Obama’s Clean Power Plan proposal to bring down overall carbon emission from power plants was the first-ever major measure taken in the U.S. with respect to climate change. However, this painted a grim picture for the coal companies as many of them had to idle their mines, lay off employees and resort to other cost cutting measures to survive. The use of clean burning and cheaper natural gas for power production further added to the severity of their struggle.

As more and more utilities started retiring their coal units, the major U.S. coal companies like Peabody Energy Corporation BTU and Arch Coal Inc. ACI, to name only a few, started drawing losses in almost every quarter. Share prices of these companies have sunk a minimum of 85% in the past two years.

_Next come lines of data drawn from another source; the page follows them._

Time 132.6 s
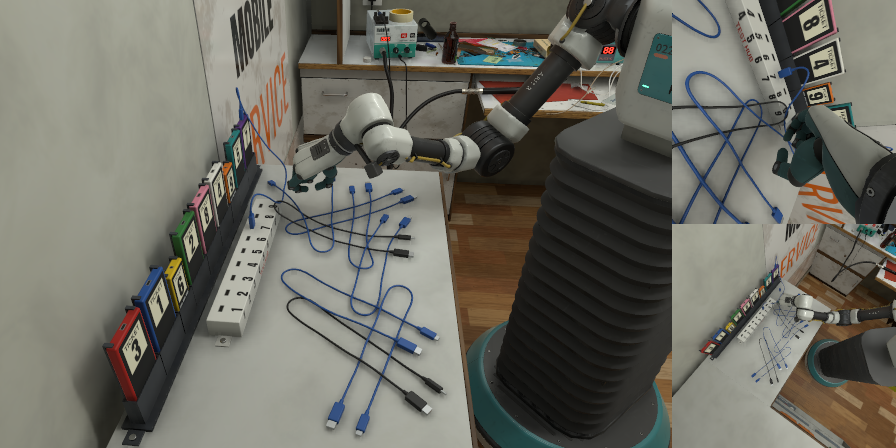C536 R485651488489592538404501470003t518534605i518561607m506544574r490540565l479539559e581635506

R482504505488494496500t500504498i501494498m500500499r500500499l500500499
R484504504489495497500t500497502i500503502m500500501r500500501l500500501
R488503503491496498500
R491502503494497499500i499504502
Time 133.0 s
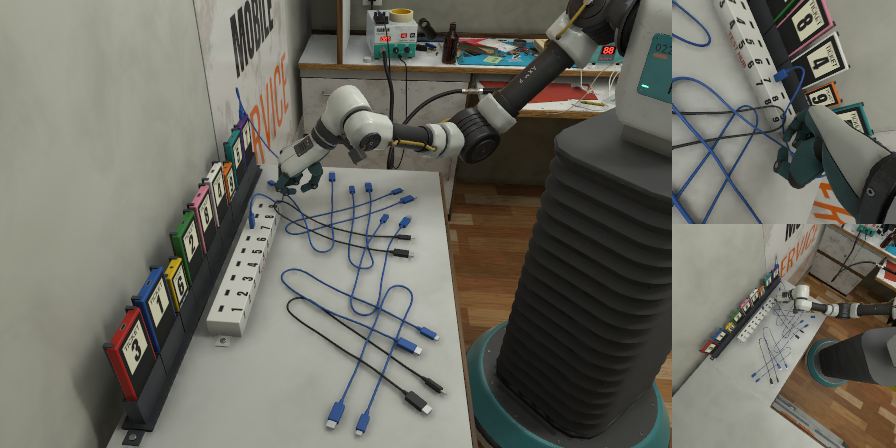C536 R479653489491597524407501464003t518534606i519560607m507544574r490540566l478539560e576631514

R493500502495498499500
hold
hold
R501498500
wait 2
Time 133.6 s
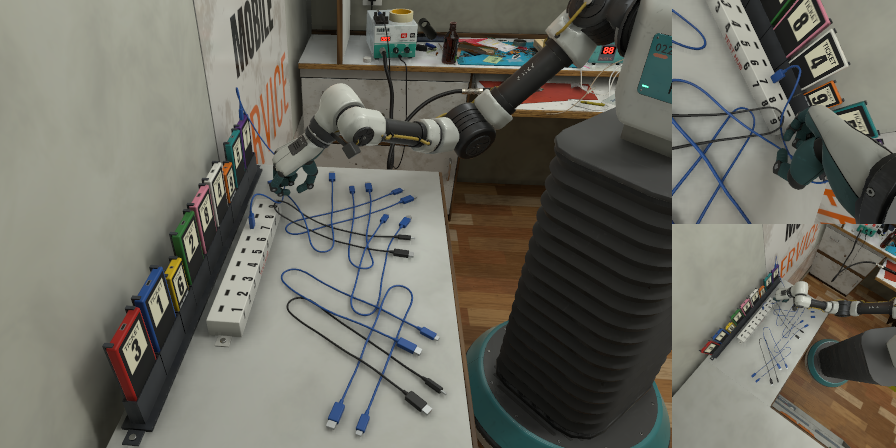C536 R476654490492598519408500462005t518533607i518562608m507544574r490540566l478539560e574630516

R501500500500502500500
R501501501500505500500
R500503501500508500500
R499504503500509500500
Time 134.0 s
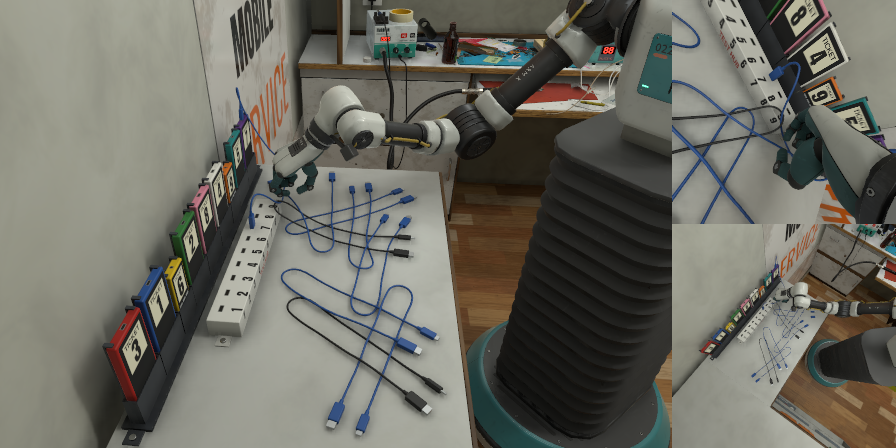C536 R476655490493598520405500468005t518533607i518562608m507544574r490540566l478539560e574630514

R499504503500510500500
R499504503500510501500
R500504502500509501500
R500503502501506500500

Per a U.S. Energy Information Administration report, if the Clean Power Plan goes into effect as it is, coal would account for only 25% of the total electricity generation in 2030 in the U.S. as against 45% in 2010. Coal productions in major basins will receive a hard blow with the western basin suffering the most. However, with the favorable Supreme Court ruling, coal companies still have some hope to cling onto.

To Sum Up

If the MATS rule is implemented without any major revision by EPA, a major concern is that who will bear the burden of such a large sum of investment. As is the case in the utility industry, all major investments are reimbursed from the rate payers through a rate increase mechanism. This cost aspect of the MATS rule should also be given due importance.

It is yet to be seen what the DC Circuit Court has in mind for EPA’s MATS. Most utilities who have made all the preparations for the enactment of the standards will hardly be affected if the rule is struck down. On the other hand, coal players who have become the proverbial whipping boy since the fossil fuel turned out of favor will have some reasons to celebrate.